Teardown: OnePlus 6 smartphone
Image credit: OnePlus
A smartphone offering premium performance at a very competitive price.
Chinese smartphone maker OnePlus has come a long way. It started out using scarcity marketing, with handsets available by invitation only. It launched its new flagship, the OnePlus 6, at a glitzy event in London’s Olympic Park in May and now has a UK carrier deal with O2.
But the core part of its strategy holds firm. OnePlus aims to offer phones that compete with top-of-the-range rivals from companies such as Apple and Samsung but which are also far cheaper.
An unlocked OnePlus 6 is sold in Britain at prices ranging from £469 to £569 in configurations from 6GB RAM/64GB storage to 8GB RAM/256GB storage. Galaxy S9 pricing starts at £739, iPhone X at £999.
This has required trade-offs. The 6’s 6.28in display may be huge for an Android phone, but has fewer pixels per inch than the Apple or Samsung flagships. The main dual-camera combines a 16MP unit with a 20MP depth sensor but even with the addition of optical image stabilisation (earlier models only had electronic stabilisation) it is still reckoned to offer less precise images than its competitors.
Meanwhile, some work on waterproofing has been done but not to formal certification. There is then no wireless charging (despite its all-glass case) and only a single speaker with rather thin output.
That sounds a lot, but the overall package retains a premium feel. Most of the 6’s lower specifications only become evident if you place it side-by-side with an S9 or X. That is because, elsewhere, OnePlus matches the competition.
Qualcomm’s same eight-core, 10nm Snapdragon 845 application processor as is found in the S9 powers the 6. Features such as a fingerprint sensor, facial unlocking and an easy switch between vibrate and ringtone are all present. And, as a result of what may have been another trade-off by OnePlus, the phone is highly responsive.
The company’s Oxygen implementation of Android Oreo is unfussy, concentrating on adding useful short-cuts and display options rather than bloatware. With 6GB of RAM (and right now the 8GB option arguably overeggs things), apps and functions launch almost immediately. Users are also being given an early-adopter option to upgrade to Android P Beta – though, as ever, ‘Beta’ there says caveat emptor (‘buyer beware’).
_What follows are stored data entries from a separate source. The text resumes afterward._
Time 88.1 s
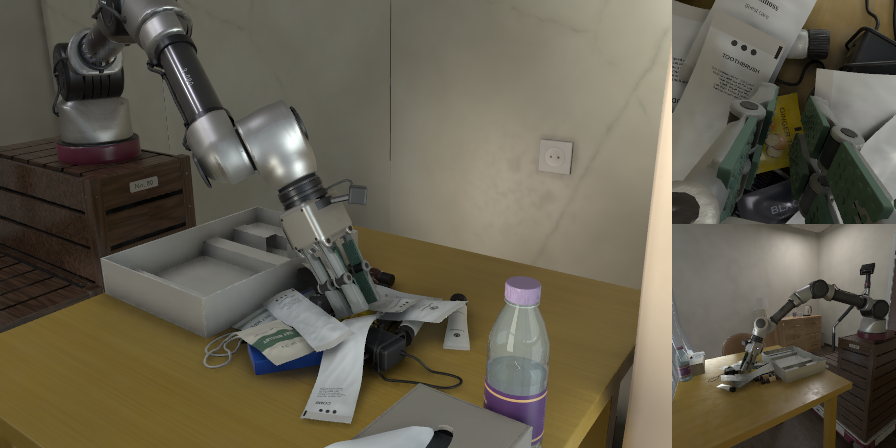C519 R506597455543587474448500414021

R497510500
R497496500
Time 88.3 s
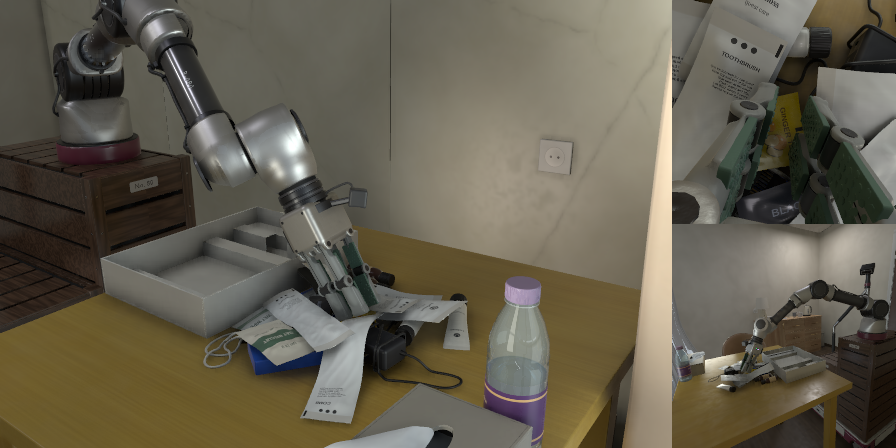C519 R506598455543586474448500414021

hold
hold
But how does the 6 manage to be so very much cheaper? You can propose three factors beyond the technical trade-offs and more restrained OS development costs.
The most obvious is industrial design. From the notch at the top of the almost all-screen front to the main camera bump to the all-glass case and wafer-thin bezel, Apple aesthetics have provided a starting point. A few bucks saved there.
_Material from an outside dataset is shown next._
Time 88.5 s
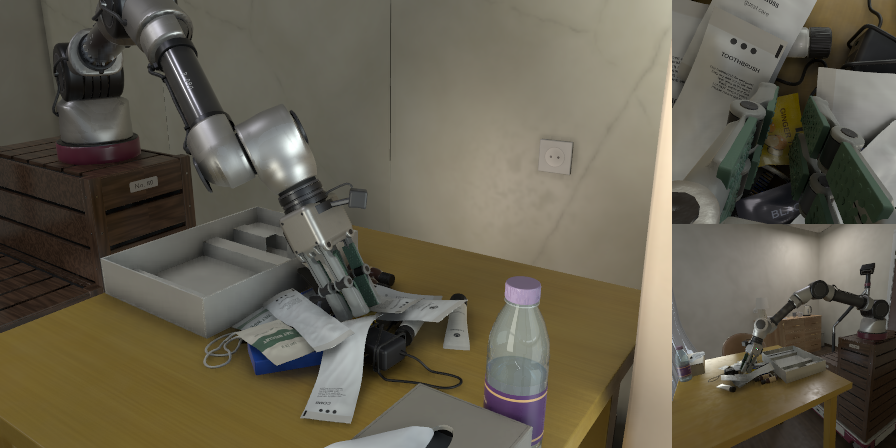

The second is brand recognition. OnePlus may be able to hire out an Olympic Park venue now, but it still needs many more consumers to rank it alongside not just Apple and Samsung but LG, Google and Huawei in the high-end smartphone tier. Some margin-slashing to enable that could be a factor (already, China’s other emerging ‘glamour’ smartphone player Xiaomi is reckoned by analysts to be selling its handsets at an average profit of as little as £5-6).
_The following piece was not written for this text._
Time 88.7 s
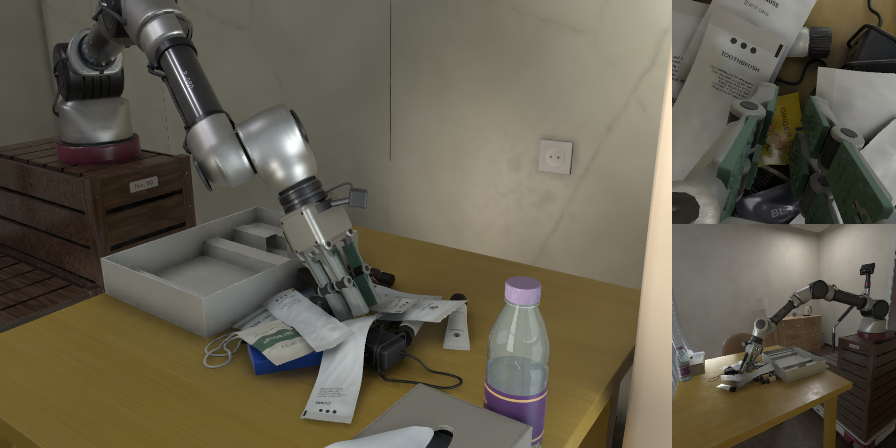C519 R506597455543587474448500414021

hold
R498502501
The third is OnePlus’s ownership. The company started marketing itself as a ‘cool’ independent spin-out from BBK Electronics, but that pretence has now largely been dropped. BBK is its big daddy and became the world’s second largest manufacturer of smartphones during 2017 (though its main brands – OPPO and Vivo – are largely unknown outside Asia). Its purchasing clout, spread across multiple divisions, probably also helps OnePlus constrain its bills of materials.
The iFixit teardown team found many replaceable modular components inside, and the component specification is overwhelmingly dominated by two sources, Samsung and Qualcomm.
However, iFixit also concluded that some aspects of the inner design were “overwrought”. Where some elements do use screws rather than glue, aiding repair, one or two are hidden away. The ringer-vibrate switch also takes the form of a rather hefty slider, soldered in place.
“Is it something to do with ingress protection? Or maybe it gives the switch better tactile feedback?” iFixit wonders.
The display is meanwhile glued in place and tricky to remove, though that is a debatable concern since any removal would only really be likely if it was already damaged.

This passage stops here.